The whole sequence takes less than 50 milliseconds — faster than the brain can react.

The withdrawal reflex: touching a pin

  1. Pin pricks the finger → stimulus (pain)
  2. Pain receptors in the fingertip → receptor
  3. Impulse travels via sensory neurone to spinal cord
  4. Relay neurone in spinal cord connects to motor neurone (AND sends a signal up to the brain so you feel the pain — but the withdrawal happens before conscious awareness)
  5. Motor neurone carries impulse to biceps muscle
  6. Biceps contracts, arm pulls away → response

Why are reflexes important?

Reflexes protect the body from harm faster than conscious thought allows. The pupil reflex (the iris contracting to reduce pupil size in bright light) protects the retina. The coughing and sneezing reflexes expel irritants from the airways. Swallowing and blinking are also partly reflex actions.

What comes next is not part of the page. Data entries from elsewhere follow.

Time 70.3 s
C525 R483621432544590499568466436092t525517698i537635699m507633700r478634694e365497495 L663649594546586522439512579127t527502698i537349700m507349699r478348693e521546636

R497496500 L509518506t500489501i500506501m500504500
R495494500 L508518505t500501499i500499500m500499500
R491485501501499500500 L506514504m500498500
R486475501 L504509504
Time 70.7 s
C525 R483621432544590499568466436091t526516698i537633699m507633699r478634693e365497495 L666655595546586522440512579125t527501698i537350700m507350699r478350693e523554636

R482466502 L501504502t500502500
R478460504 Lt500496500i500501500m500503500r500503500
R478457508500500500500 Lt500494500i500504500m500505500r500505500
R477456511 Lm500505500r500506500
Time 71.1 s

Because reflex responses bypass the conscious brain, they are described as involuntary — you cannot easily choose not to do them.

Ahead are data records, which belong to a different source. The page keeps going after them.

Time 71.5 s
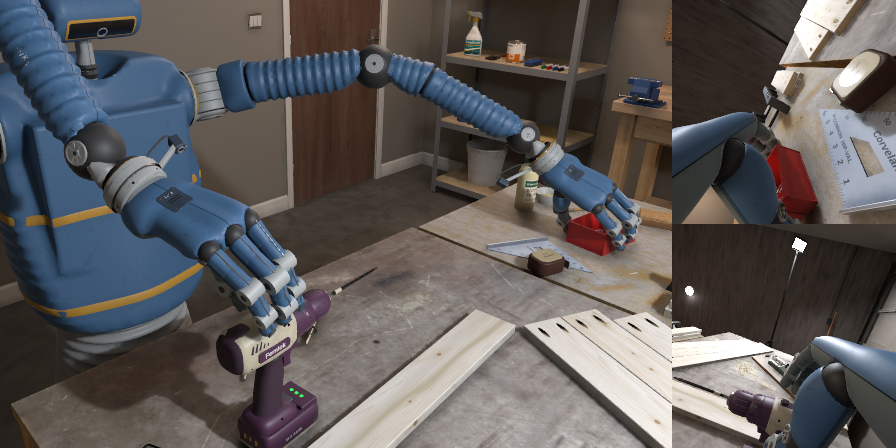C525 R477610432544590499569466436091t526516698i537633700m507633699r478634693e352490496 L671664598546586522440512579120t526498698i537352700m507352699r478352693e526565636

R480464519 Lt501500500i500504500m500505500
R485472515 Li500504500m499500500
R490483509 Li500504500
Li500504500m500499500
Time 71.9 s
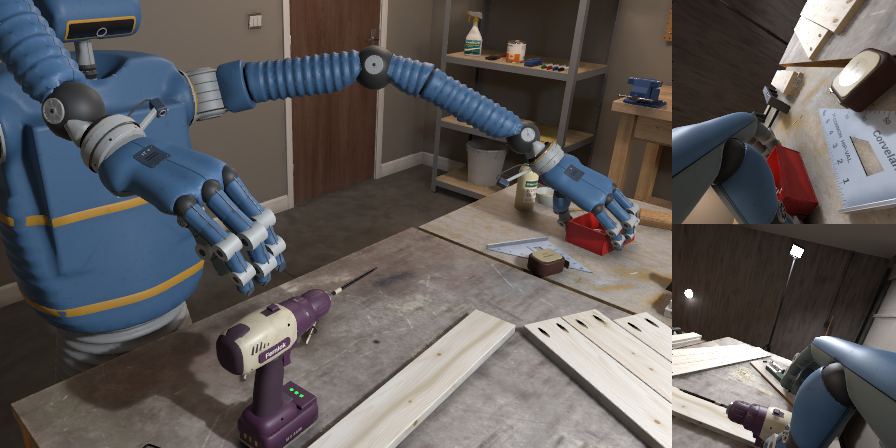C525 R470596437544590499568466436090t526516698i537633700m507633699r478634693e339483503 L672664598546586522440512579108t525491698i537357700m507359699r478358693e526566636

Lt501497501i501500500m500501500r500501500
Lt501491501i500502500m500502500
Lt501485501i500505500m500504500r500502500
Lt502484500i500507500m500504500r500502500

Voluntary actions vs reflex actions

Feature Voluntary action Reflex action
Conscious control? Yes No
Speed Slower Very fast
Processing in Brain (cerebrum) Spinal cord (usually)
Example Picking up a pen Pulling hand away from heat
Can it be prevented? Yes Difficult; some can be suppressed with training

The brain and CNS functions

Different regions of the brain have different functions:

  • Cerebrum — conscious thought, language, memory, voluntary movement
  • Cerebellum — coordination of movement and balance
  • Medulla oblongata — controls automatic functions: breathing rate, heart rate, blood pressure
  • Hypothalamus — regulates body temperature and links the nervous system to the endocrine (hormonal) system

According to the Department for Education's KS3 Science Programme of Study, pupils should be taught about the structure and functions of the human nervous system, including how it coordinates the body's response to stimuli. BBC Bitesize KS3 Biology covers the neurone pathway, reflex arc, and the distinction between voluntary and involuntary responses as core content for Year 8 and Year 9 (see bbc.co.uk/bitesize/subjects/z9ddmp3).

Frequently asked questions

What is the difference between a voluntary action and a reflex action?

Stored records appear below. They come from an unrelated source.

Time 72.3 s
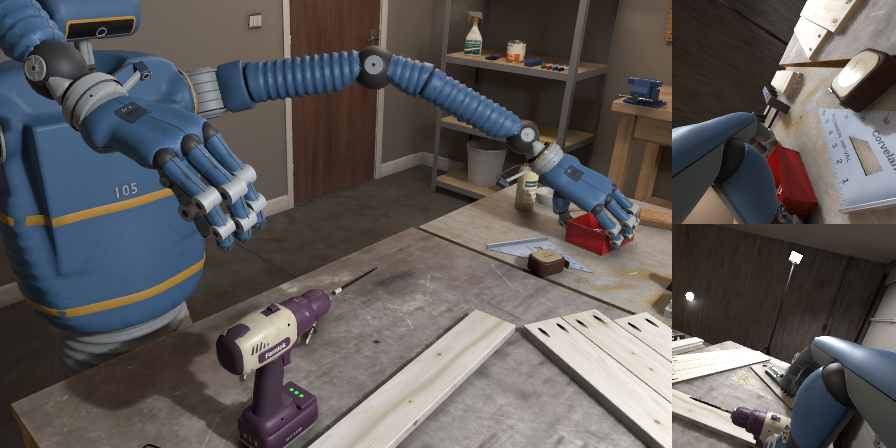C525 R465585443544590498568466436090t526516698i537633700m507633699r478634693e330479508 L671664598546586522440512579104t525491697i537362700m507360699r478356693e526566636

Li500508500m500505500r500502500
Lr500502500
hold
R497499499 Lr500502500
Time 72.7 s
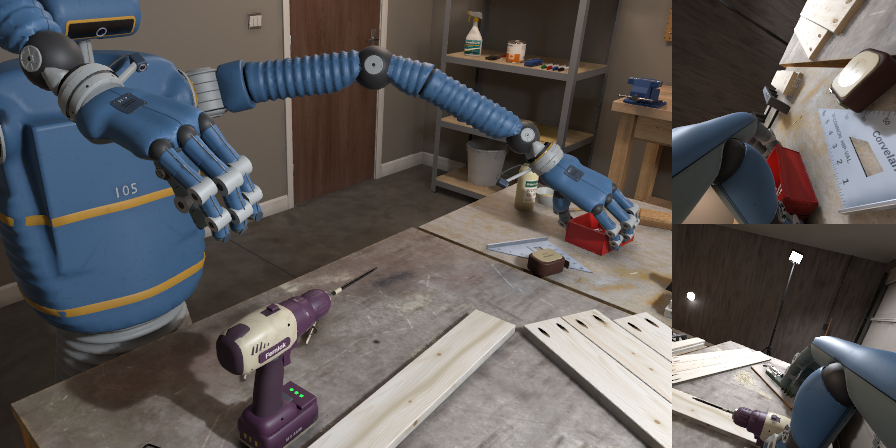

A voluntary action is a deliberate, conscious response controlled by the cerebrum in the brain — for example, deciding to wave at a friend. A reflex action is an automatic, unconscious response that does not require the brain to initiate it — the signal is processed in the spinal cord and the response occurs before you are even aware of the stimulus.

Why do reflexes bypass the brain?

In a spinal reflex, the sensory neurone connects to a relay neurone in the spinal cord, which connects directly to a motor neurone. This shorter pathway means the response is much faster than waiting for a signal to travel up to the brain and back. A signal also travels up to the brain in parallel, which is why you feel pain a fraction of a second after you have already moved your hand — the reflex came first.

What is a synapse?

A synapse is the tiny gap between one neurone and the next. Electrical impulses cannot jump across the gap, so when an impulse reaches the end of a neurone, chemical signals called neurotransmitters are released. They diffuse across the synapse and bind to receptors on the next neurone, triggering a new electrical impulse. Synapses allow the direction of signals to be controlled and allow signals to be modified.

How is the nervous system different from the endocrine system?

Both systems coordinate responses, but they work differently. The nervous system uses electrical impulses and gives rapid, short-lived, precise responses. The endocrine system uses hormones carried in the blood and gives slower, longer-lasting, widespread responses. For example, the nervous system controls the immediate withdrawal reflex from heat, while the endocrine system controls growth and puberty over months or years.